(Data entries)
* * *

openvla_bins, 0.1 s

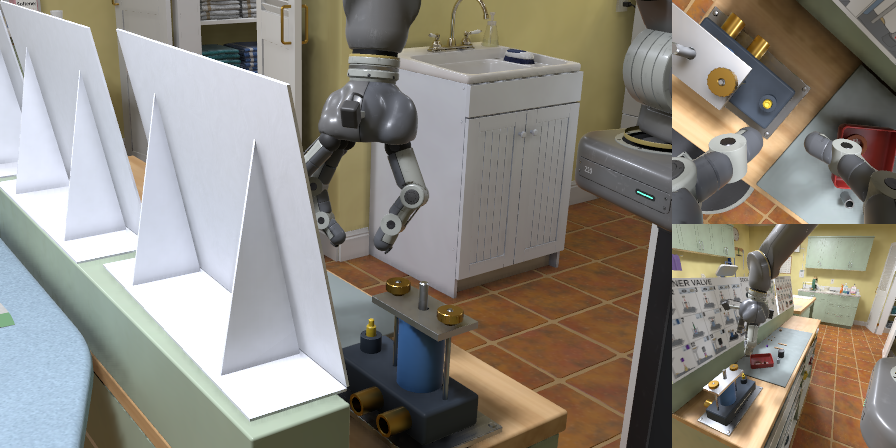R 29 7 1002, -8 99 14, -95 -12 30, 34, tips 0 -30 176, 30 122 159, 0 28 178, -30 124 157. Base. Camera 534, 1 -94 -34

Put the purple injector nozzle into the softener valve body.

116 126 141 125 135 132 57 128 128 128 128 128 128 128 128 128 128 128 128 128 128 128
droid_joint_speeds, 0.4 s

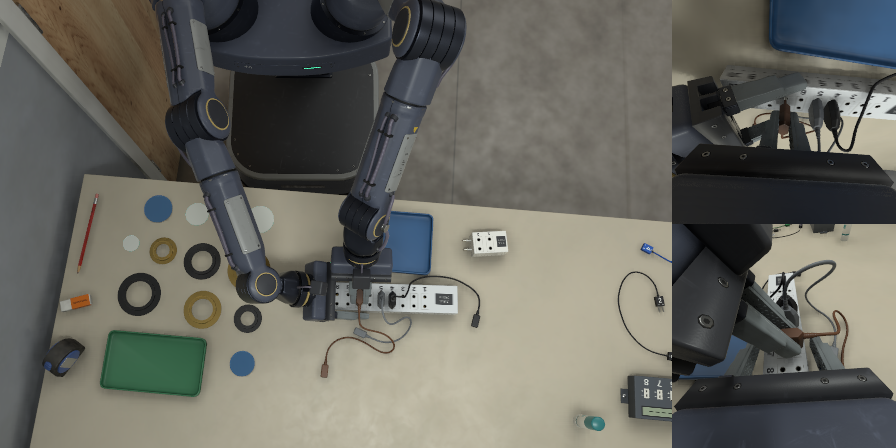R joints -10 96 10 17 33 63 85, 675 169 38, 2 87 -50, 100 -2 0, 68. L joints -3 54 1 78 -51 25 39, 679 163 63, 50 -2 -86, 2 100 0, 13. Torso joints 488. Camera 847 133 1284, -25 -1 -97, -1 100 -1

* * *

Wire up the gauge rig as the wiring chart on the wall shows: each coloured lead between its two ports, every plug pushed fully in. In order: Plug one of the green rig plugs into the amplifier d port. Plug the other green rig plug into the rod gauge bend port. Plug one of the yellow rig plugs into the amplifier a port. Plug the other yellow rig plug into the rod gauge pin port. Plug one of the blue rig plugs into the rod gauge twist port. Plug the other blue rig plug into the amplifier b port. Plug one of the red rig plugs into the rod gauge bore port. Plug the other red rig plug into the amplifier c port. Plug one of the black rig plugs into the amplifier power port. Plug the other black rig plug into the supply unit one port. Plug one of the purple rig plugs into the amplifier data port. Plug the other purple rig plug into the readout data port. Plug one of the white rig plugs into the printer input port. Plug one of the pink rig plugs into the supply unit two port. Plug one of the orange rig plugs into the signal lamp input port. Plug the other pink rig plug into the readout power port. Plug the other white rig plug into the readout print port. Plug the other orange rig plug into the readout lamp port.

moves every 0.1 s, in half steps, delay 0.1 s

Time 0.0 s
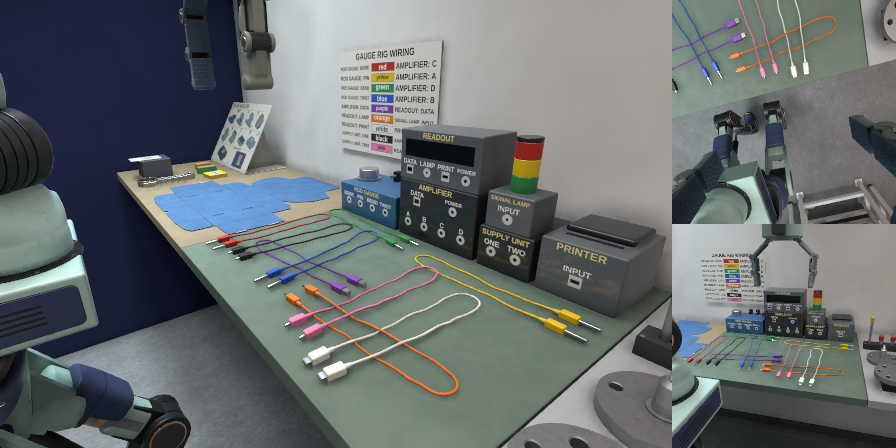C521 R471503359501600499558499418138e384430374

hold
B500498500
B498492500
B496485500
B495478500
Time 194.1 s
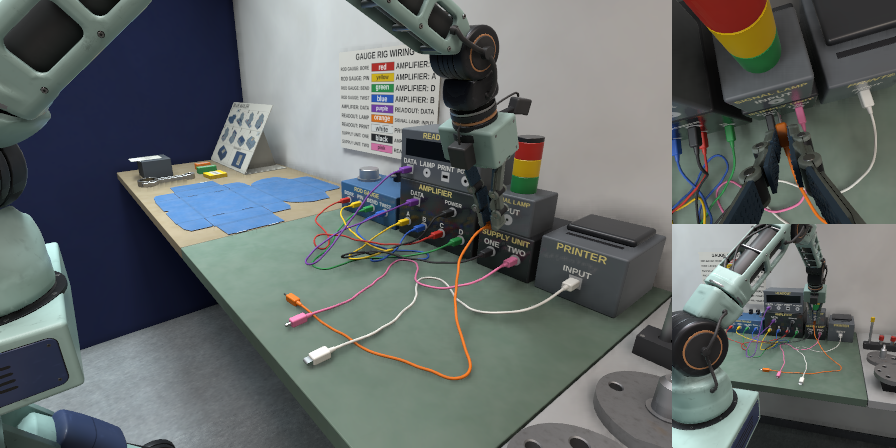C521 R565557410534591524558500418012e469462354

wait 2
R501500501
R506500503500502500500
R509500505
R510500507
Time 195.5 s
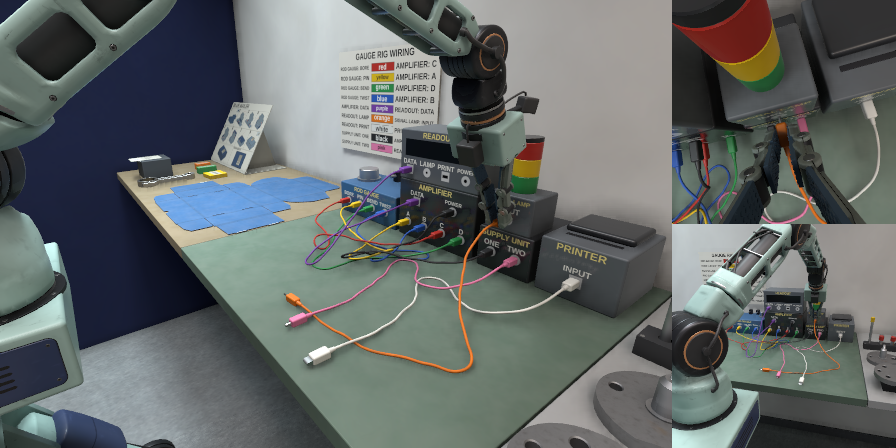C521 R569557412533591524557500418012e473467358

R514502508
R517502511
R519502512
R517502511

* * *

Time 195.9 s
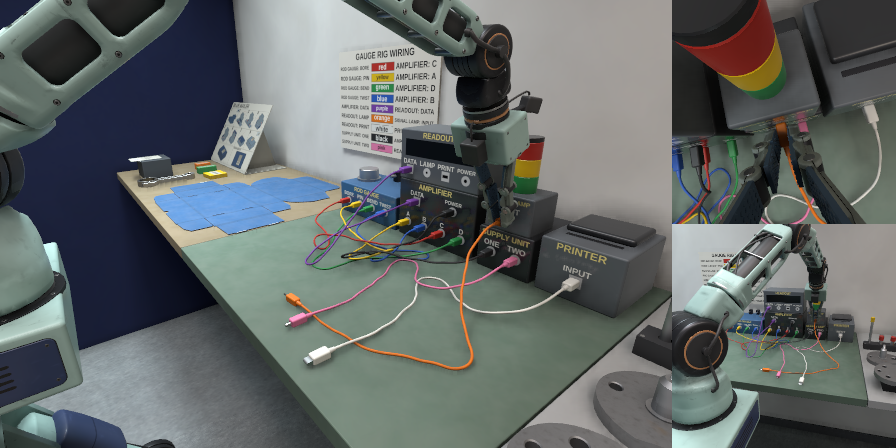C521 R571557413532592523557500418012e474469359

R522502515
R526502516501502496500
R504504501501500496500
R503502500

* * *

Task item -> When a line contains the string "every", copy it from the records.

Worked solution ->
Wire up the gauge rig as the wiring chart on the wall shows: each coloured lead between its two ports, every plug pushed fully in. In order: Plug one of the green rig plugs into the amplifier d port. Plug the other green rig plug into the rod gauge bend port. Plug one of the yellow rig plugs into the amplifier a port. Plug the other yellow rig plug into the rod gauge pin port. Plug one of the blue rig plugs into the rod gauge twist port. Plug the other blue rig plug into the amplifier b port. Plug one of the red rig plugs into the rod gauge bore port. Plug the other red rig plug into the amplifier c port. Plug one of the black rig plugs into the amplifier power port. Plug the other black rig plug into the supply unit one port. Plug one of the purple rig plugs into the amplifier data port. Plug the other purple rig plug into the readout data port. Plug one of the white rig plugs into the printer input port. Plug one of the pink rig plugs into the supply unit two port. Plug one of the orange rig plugs into the signal lamp input port. Plug the other pink rig plug into the readout power port. Plug the other white rig plug into the readout print port. Plug the other orange rig plug into the readout lamp port.
moves every 0.1 s, in half steps, delay 0.1 s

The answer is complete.